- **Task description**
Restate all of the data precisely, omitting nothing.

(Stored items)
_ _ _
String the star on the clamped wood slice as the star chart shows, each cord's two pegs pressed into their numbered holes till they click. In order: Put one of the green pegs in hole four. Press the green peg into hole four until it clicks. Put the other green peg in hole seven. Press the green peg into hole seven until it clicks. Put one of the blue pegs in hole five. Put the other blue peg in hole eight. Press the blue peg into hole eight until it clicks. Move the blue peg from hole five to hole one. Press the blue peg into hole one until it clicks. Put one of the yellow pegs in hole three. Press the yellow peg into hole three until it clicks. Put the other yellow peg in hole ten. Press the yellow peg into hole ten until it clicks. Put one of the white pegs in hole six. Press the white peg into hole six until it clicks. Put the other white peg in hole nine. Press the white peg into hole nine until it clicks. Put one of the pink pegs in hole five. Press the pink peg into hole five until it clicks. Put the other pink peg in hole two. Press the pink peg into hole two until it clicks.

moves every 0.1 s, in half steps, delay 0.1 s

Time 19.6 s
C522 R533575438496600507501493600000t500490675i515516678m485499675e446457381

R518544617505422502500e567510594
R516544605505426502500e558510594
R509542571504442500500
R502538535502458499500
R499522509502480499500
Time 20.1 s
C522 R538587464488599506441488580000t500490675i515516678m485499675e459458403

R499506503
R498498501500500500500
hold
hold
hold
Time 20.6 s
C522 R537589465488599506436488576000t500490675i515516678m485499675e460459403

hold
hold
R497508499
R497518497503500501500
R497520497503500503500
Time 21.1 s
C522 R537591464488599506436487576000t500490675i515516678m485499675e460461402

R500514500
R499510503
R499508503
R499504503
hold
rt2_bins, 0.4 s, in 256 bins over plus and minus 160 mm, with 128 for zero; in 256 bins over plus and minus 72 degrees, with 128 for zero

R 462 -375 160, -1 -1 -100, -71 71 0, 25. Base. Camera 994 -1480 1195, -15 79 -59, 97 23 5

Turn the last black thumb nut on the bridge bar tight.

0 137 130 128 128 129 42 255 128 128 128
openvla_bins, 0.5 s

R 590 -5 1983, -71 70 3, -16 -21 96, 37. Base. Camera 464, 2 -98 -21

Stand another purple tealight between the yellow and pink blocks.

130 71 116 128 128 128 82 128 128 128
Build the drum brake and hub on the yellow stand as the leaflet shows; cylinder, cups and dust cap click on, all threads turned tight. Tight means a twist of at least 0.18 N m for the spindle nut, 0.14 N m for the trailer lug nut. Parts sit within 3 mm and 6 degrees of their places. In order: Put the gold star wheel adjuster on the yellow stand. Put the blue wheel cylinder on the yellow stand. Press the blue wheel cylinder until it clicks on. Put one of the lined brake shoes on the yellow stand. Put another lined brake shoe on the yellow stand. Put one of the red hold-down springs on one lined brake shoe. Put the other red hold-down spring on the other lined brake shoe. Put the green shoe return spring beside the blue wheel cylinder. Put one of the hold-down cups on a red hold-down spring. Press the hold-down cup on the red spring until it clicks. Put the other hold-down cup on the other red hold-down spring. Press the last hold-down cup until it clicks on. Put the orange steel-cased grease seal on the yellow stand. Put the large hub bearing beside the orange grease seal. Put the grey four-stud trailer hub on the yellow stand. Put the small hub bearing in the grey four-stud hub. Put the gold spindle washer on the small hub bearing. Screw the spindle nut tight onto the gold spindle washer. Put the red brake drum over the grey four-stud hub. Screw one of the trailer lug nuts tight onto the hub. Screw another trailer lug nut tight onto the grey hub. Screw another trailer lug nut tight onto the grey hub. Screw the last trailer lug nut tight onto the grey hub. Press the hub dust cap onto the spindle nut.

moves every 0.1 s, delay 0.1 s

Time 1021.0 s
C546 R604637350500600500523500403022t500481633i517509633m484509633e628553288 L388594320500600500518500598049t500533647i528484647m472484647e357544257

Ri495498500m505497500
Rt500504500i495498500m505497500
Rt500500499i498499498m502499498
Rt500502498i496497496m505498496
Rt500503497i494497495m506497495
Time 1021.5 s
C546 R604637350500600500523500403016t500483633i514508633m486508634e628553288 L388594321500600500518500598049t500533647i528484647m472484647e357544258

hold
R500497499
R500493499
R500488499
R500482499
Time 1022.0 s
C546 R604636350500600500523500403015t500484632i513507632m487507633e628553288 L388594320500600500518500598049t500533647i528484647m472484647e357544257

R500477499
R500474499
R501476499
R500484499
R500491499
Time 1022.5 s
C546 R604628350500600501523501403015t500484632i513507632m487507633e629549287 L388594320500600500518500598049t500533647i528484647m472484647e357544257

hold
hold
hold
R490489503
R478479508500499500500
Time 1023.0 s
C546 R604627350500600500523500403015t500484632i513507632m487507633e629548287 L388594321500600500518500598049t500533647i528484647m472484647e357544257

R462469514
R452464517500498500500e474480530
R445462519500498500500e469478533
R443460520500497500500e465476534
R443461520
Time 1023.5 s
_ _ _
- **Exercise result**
String the star on the clamped wood slice as the star chart shows, each cord's two pegs pressed into their numbered holes till they click. In order: Put one of the green pegs in hole four. Press the green peg into hole four until it clicks. Put the other green peg in hole seven. Press the green peg into hole seven until it clicks. Put one of the blue pegs in hole five. Put the other blue peg in hole eight. Press the blue peg into hole eight until it clicks. Move the blue peg from hole five to hole one. Press the blue peg into hole one until it clicks. Put one of the yellow pegs in hole three. Press the yellow peg into hole three until it clicks. Put the other yellow peg in hole ten. Press the yellow peg into hole ten until it clicks. Put one of the white pegs in hole six. Press the white peg into hole six until it clicks. Put the other white peg in hole nine. Press the white peg into hole nine until it clicks. Put one of the pink pegs in hole five. Press the pink peg into hole five until it clicks. Put the other pink peg in hole two. Press the pink peg into hole two until it clicks.

moves every 0.1 s, in half steps, delay 0.1 s

Time 19.6 s
C522 R533575438496600507501493600000t500490675i515516678m485499675e446457381

R518544617505422502500e567510594
R516544605505426502500e558510594
R509542571504442500500
R502538535502458499500
R499522509502480499500
Time 20.1 s
C522 R538587464488599506441488580000t500490675i515516678m485499675e459458403

R499506503
R498498501500500500500
hold
hold
hold
Time 20.6 s
C522 R537589465488599506436488576000t500490675i515516678m485499675e460459403

hold
hold
R497508499
R497518497503500501500
R497520497503500503500
Time 21.1 s
C522 R537591464488599506436487576000t500490675i515516678m485499675e460461402

R500514500
R499510503
R499508503
R499504503
hold
rt2_bins, 0.4 s, in 256 bins over plus and minus 160 mm, with 128 for zero; in 256 bins over plus and minus 72 degrees, with 128 for zero

R 462 -375 160, -1 -1 -100, -71 71 0, 25. Base. Camera 994 -1480 1195, -15 79 -59, 97 23 5

Turn the last black thumb nut on the bridge bar tight.

0 137 130 128 128 129 42 255 128 128 128
openvla_bins, 0.5 s

R 590 -5 1983, -71 70 3, -16 -21 96, 37. Base. Camera 464, 2 -98 -21

Stand another purple tealight between the yellow and pink blocks.

130 71 116 128 128 128 82 128 128 128
Build the drum brake and hub on the yellow stand as the leaflet shows; cylinder, cups and dust cap click on, all threads turned tight. Tight means a twist of at least 0.18 N m for the spindle nut, 0.14 N m for the trailer lug nut. Parts sit within 3 mm and 6 degrees of their places. In order: Put the gold star wheel adjuster on the yellow stand. Put the blue wheel cylinder on the yellow stand. Press the blue wheel cylinder until it clicks on. Put one of the lined brake shoes on the yellow stand. Put another lined brake shoe on the yellow stand. Put one of the red hold-down springs on one lined brake shoe. Put the other red hold-down spring on the other lined brake shoe. Put the green shoe return spring beside the blue wheel cylinder. Put one of the hold-down cups on a red hold-down spring. Press the hold-down cup on the red spring until it clicks. Put the other hold-down cup on the other red hold-down spring. Press the last hold-down cup until it clicks on. Put the orange steel-cased grease seal on the yellow stand. Put the large hub bearing beside the orange grease seal. Put the grey four-stud trailer hub on the yellow stand. Put the small hub bearing in the grey four-stud hub. Put the gold spindle washer on the small hub bearing. Screw the spindle nut tight onto the gold spindle washer. Put the red brake drum over the grey four-stud hub. Screw one of the trailer lug nuts tight onto the hub. Screw another trailer lug nut tight onto the grey hub. Screw another trailer lug nut tight onto the grey hub. Screw the last trailer lug nut tight onto the grey hub. Press the hub dust cap onto the spindle nut.

moves every 0.1 s, delay 0.1 s

Time 1021.0 s
C546 R604637350500600500523500403022t500481633i517509633m484509633e628553288 L388594320500600500518500598049t500533647i528484647m472484647e357544257

Ri495498500m505497500
Rt500504500i495498500m505497500
Rt500500499i498499498m502499498
Rt500502498i496497496m505498496
Rt500503497i494497495m506497495
Time 1021.5 s
C546 R604637350500600500523500403016t500483633i514508633m486508634e628553288 L388594321500600500518500598049t500533647i528484647m472484647e357544258

hold
R500497499
R500493499
R500488499
R500482499
Time 1022.0 s
C546 R604636350500600500523500403015t500484632i513507632m487507633e628553288 L388594320500600500518500598049t500533647i528484647m472484647e357544257

R500477499
R500474499
R501476499
R500484499
R500491499
Time 1022.5 s
C546 R604628350500600501523501403015t500484632i513507632m487507633e629549287 L388594320500600500518500598049t500533647i528484647m472484647e357544257

hold
hold
hold
R490489503
R478479508500499500500
Time 1023.0 s
C546 R604627350500600500523500403015t500484632i513507632m487507633e629548287 L388594321500600500518500598049t500533647i528484647m472484647e357544257

R462469514
R452464517500498500500e474480530
R445462519500498500500e469478533
R443460520500497500500e465476534
R443461520
Time 1023.5 s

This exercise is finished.